Police officer standing in front of ballots splayed on a desk

Two Georgia Election Workers Charged for Healthcare Fraud Scheme

A federal indictment out of Georgia has landed with the kind of irony that practically writes itself. Two local election workers, people entrusted with helping oversee the mechanics of public trust, have been charged in an alleged years-long healthcare fraud scheme involving fake mental therapy claims and insurance payouts.

According to federal prosecutors, Tarshea Fudge-Riley, elections supervisor for the Macon County Board of Elections, and Lamonica Lakes, an election clerk and deputy election registrar, are accused of participating in a conspiracy tied to fraudulent insurance billing. Investigators say therapy sessions were billed that never happened, records were allegedly fabricated, and money was collected anyway. In short, a system designed to help people was allegedly treated like an ATM.

The indictment states the scheme ran from January 2019 through December 2022. Also charged were therapist Dawn James-Ellis of Montezuma, Angela Childs of Vienna, and Adrian Harris of Warner Robins. Prosecutors allege James-Ellis, who operated Therapy On the Go, submitted false insurance claims worth millions of dollars for services never rendered.

Federal authorities believe Fudge-Riley, Lakes, and Childs were paid to knowingly create fake therapy notes used in what is called “pre-payment review,” meaning paperwork submitted to insurers before claims were approved. Prosecutors also allege Harris and others provided insurance information for false claims. James-Ellis additionally faces an identity fraud charge for allegedly using client information without permission.

Now here is the part that will inspire tremendous public confidence, both election workers are reportedly still employed in their positions at the Macon County Board of Elections despite the indictment. Apparently in some corners of government, federal fraud charges are treated like a scheduling conflict.

To be clear, an indictment is not a conviction. Everyone charged is entitled to due process and the presumption of innocence. That principle matters. But so does common sense. When public employees in election administration face federal conspiracy charges involving dishonesty and fabricated records, keeping them in sensitive positions raises obvious questions.

Elections depend on trust. Citizens must believe the people handling voter rolls, registrations, ballots, and procedures are above reproach. That does not require perfection, but it certainly requires credibility. If officials are accused of falsifying documents for financial gain, the public is going to notice. And no amount of bureaucratic shrugging will make that concern disappear.

This case also highlights a broader problem in government culture.
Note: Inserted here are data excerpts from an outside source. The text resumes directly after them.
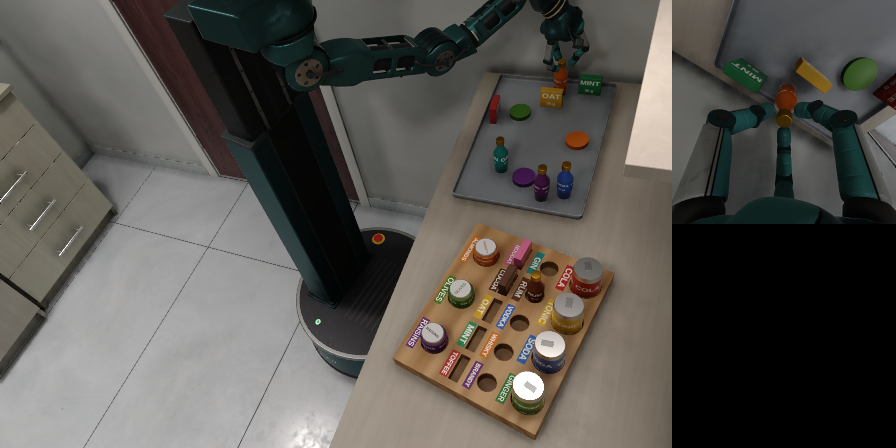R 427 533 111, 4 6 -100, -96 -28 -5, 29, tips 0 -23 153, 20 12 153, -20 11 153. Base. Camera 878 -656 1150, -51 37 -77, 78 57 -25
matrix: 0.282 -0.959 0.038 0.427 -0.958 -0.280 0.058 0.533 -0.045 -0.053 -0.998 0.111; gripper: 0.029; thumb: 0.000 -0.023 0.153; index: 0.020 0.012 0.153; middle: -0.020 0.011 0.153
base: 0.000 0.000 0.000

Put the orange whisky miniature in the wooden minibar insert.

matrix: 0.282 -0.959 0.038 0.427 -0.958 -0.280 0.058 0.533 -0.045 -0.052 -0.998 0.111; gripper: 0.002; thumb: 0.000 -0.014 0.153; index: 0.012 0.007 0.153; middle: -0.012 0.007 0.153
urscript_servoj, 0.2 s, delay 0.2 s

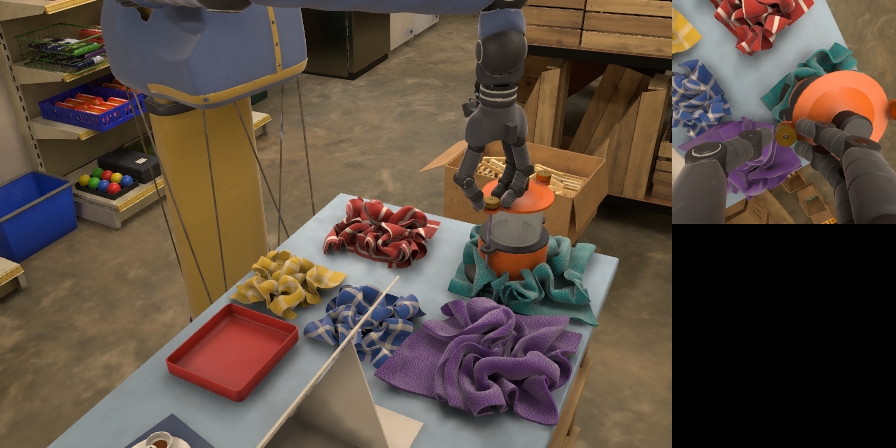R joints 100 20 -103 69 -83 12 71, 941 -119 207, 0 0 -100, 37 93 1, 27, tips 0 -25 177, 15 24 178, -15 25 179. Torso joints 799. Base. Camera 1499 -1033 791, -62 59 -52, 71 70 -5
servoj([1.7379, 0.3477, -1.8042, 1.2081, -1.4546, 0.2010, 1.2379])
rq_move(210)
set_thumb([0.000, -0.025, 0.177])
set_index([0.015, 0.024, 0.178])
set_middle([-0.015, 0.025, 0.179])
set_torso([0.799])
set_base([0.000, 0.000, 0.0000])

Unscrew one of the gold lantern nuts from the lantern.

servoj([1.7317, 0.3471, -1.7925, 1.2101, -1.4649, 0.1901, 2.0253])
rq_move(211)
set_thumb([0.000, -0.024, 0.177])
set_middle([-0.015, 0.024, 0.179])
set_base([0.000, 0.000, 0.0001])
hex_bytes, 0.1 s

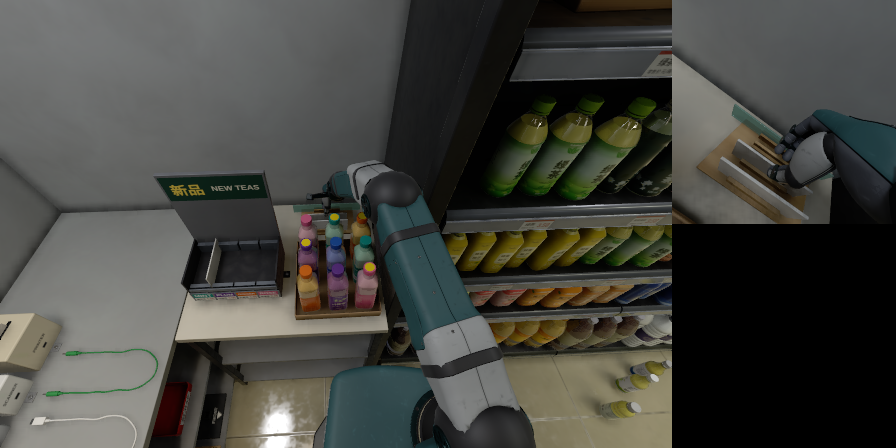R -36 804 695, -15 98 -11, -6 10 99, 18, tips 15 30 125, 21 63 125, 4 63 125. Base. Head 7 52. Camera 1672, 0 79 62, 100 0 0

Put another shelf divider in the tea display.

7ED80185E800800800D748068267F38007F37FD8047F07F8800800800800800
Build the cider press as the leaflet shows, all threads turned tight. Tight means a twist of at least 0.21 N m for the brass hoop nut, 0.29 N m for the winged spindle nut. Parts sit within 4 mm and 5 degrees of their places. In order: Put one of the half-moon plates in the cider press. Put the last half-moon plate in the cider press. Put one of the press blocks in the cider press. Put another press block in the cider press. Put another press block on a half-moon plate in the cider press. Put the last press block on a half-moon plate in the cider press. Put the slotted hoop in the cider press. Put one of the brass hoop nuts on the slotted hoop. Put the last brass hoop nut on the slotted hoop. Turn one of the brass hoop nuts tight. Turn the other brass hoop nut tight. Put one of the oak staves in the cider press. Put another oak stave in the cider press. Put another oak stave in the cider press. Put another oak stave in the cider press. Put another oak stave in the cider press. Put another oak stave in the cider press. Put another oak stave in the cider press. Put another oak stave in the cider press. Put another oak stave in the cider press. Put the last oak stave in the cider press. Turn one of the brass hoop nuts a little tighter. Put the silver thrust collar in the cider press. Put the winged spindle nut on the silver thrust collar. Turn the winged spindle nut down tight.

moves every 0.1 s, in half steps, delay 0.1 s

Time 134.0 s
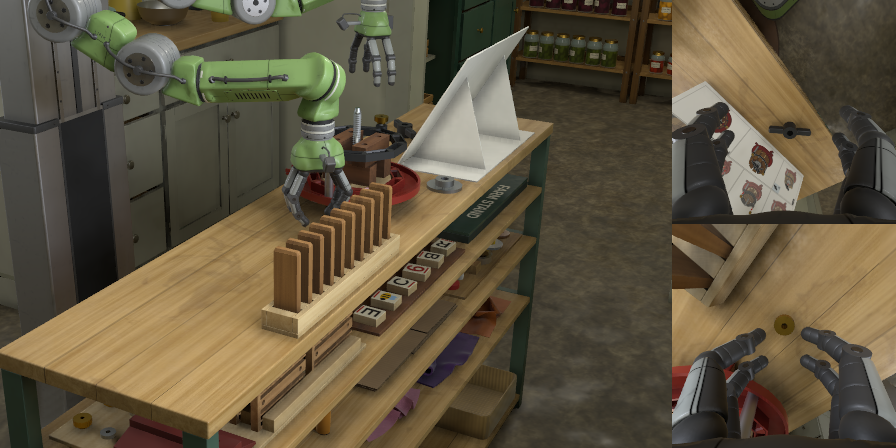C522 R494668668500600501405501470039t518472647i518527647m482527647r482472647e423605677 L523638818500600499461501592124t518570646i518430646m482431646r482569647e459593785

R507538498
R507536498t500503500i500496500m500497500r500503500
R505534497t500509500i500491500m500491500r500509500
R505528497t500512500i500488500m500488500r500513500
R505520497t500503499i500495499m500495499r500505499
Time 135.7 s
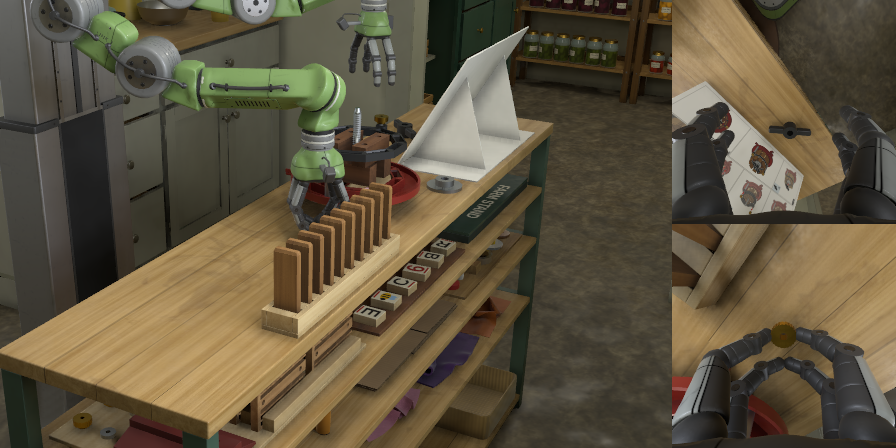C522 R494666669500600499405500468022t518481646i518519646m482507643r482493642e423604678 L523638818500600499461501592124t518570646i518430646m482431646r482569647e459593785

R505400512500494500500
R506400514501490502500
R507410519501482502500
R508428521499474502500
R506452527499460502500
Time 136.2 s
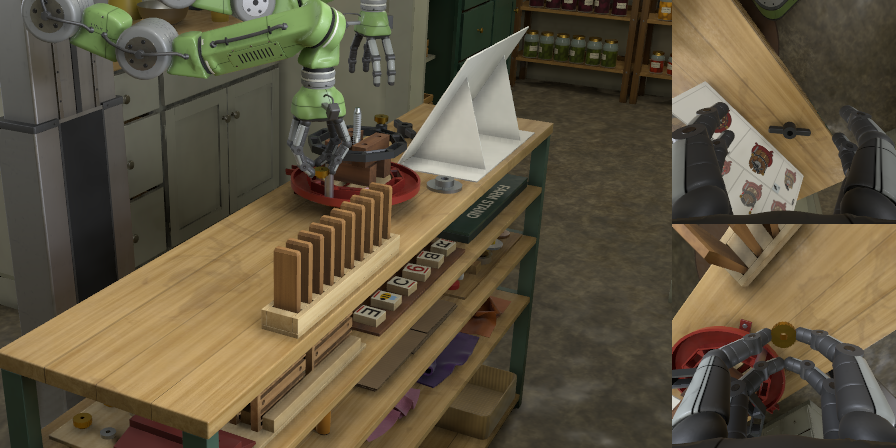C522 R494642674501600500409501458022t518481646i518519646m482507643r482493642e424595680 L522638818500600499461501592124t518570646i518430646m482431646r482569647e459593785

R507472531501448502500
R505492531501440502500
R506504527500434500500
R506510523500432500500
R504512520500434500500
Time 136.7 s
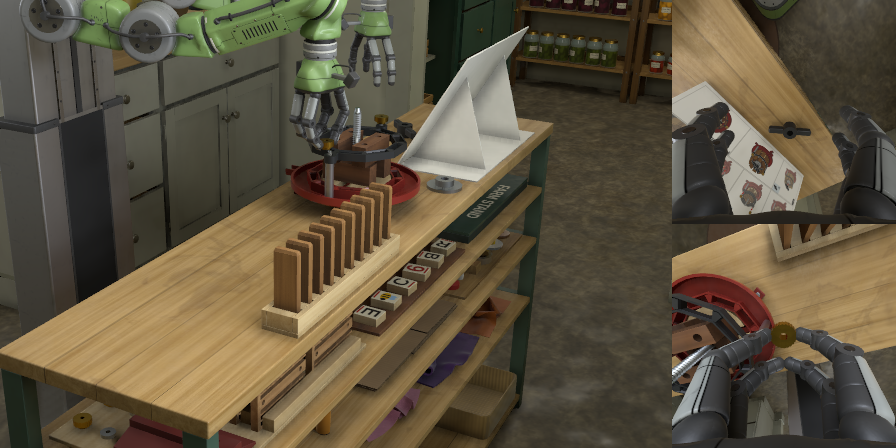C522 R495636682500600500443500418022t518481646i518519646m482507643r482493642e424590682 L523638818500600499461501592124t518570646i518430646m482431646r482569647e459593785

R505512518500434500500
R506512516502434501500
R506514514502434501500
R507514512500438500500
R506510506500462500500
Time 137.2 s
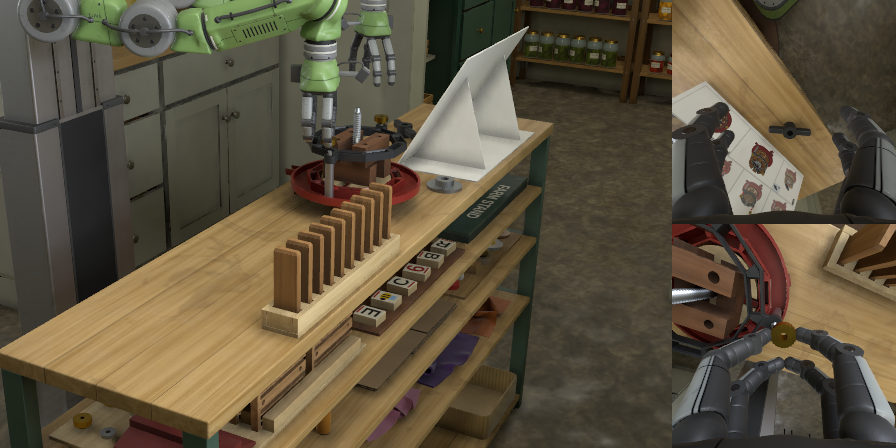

Too often, standards collapse into technicalities. Instead of asking whether retaining certain employees damages confidence, officials ask whether they are legally forced to act today. That is how institutions slowly lose respect.

The people of Macon County deserve clarity, accountability, and leadership that understands appearances matter because integrity matters. If the individuals overseeing public processes are themselves accused of deception, citizens are justified in asking hard questions. In fact, they should ask more of them.